Esempio di megalomania demenziale contemporanea
Da noi, quando muore qualcuno, immediatamente viene riabilitato nonostante un'esistenza non proprio adamantina. Ora Craxi ha in questo Famedio vergognoso un nuovo compagno: quel don Verzé che di don aveva solo il nome, come mostra la frase rivolta al prelato da monsignor Montini (futuro Paolo VI):  "Ma lei perché fa il prete?" - infatti qualche tempo dopo lo scomunicò. Verzé non era un sant'uomo e alla Curia ambrosiana questo era già chiaro dagli anni '60. Perché il padre padrino poi era venuto via dalla sua diocesi, quella veronese? Don Gigi, dopo le varie censure ecclesiastiche era instradato a essere sconsacrato. Ma... C'è sempre un "ma" in questo nostro paese bellissimo e istigato al suicidio.
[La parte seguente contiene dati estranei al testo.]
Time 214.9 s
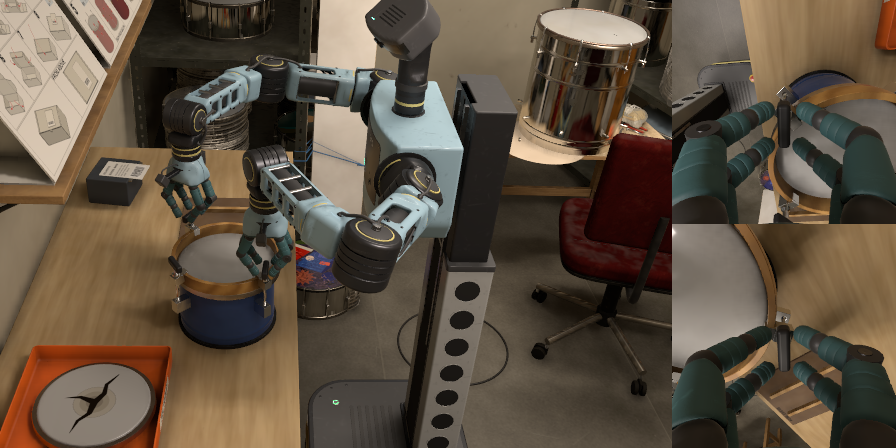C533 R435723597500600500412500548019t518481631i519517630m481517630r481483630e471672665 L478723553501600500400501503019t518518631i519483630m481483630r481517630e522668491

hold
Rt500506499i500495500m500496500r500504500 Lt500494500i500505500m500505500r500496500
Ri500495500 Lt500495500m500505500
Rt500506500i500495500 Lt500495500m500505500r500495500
Si suggerirà da certa parte che la magistratura, essendo comunista, sia per forza materialista, atea e anticlericale. Eppure tangenti, abusi edilizi, corruzione... e chissà quanto altro ancora emergerà, sono stati appannaggio di "un uomo di chiesa" nel senso più mafioso del termine.
Costruì un ospedale vicino a una discarica. Glielo lasciarono fare perché un altro abuso, quella Milano "2" rubata, fuor di metafora, all'agricoltura avrebbe così avuto ospedale (e persino metrò e università) confinanti. Il colosso che col monte Tabor non c'entra un tubo viene osannato come centro innovativo, di studi e insomma il tipico corredo del barlafuss. Come se sia giusto che, dismettendo lo Stato la ricerca, siano poi enti privati (con chissà quale etica epistemologica) a condurlo, guarda caso con finanziamenti pubblici(!) che magari giungono per vie traverse.
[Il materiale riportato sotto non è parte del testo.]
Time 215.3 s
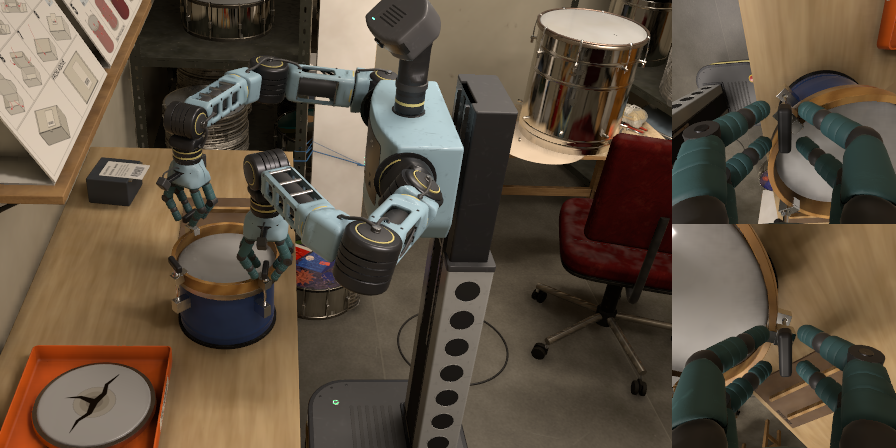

Sara De Santis su "Cronache laiche" ha scritto quanto mai bene su Verzé. Bene nel senso collettivo, per cui questo modello, osserva l'autrice, sarebbe da abbandonare. Si è già parlato persino di prostituzione pedofila e certo le Olgettine, con la comparsa della Minetti, chef entreneuse, gettano ombre da peggio magnaccia sulla figura del don.
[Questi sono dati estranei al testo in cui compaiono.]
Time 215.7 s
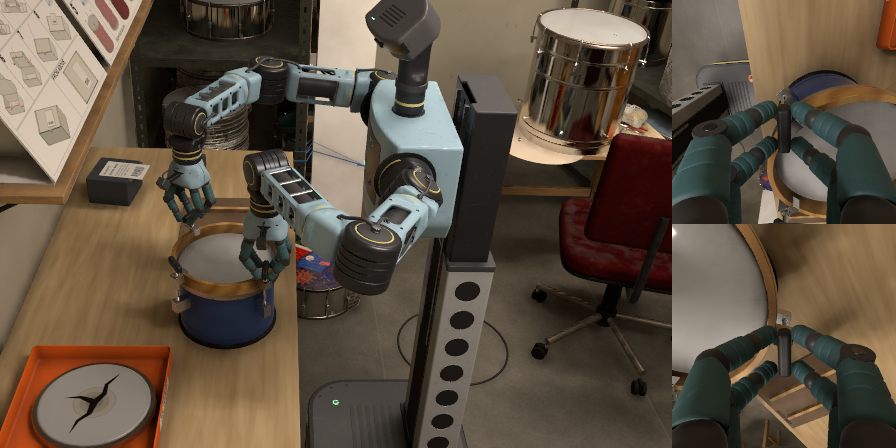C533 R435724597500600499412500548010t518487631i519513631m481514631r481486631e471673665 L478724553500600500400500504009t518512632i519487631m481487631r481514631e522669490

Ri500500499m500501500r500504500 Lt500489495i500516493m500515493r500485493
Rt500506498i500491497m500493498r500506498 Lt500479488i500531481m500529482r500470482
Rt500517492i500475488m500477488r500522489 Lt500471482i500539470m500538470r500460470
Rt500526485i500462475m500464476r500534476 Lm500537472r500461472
Per un santo che si faceva calpestare, troppi hanno calpestato la santità come mercanti nel tempio. Qui non si tratta proprio di fede. E i soliti, malefici e satanici servizi segreti?
Ma in Italia si fa così, si prostituisce qualsiasi cosa pur di fare affaroni. Don Verzé e, per dire, Tabacci sono due facce della stessa medaglia: doppiogioco, corruzione e profitto elitario a scapito del collettivo. 
Non credo in dio e un po' mi dispiace: l'inferno sarebbe il posto ideale per demoni come Luigi Verzé.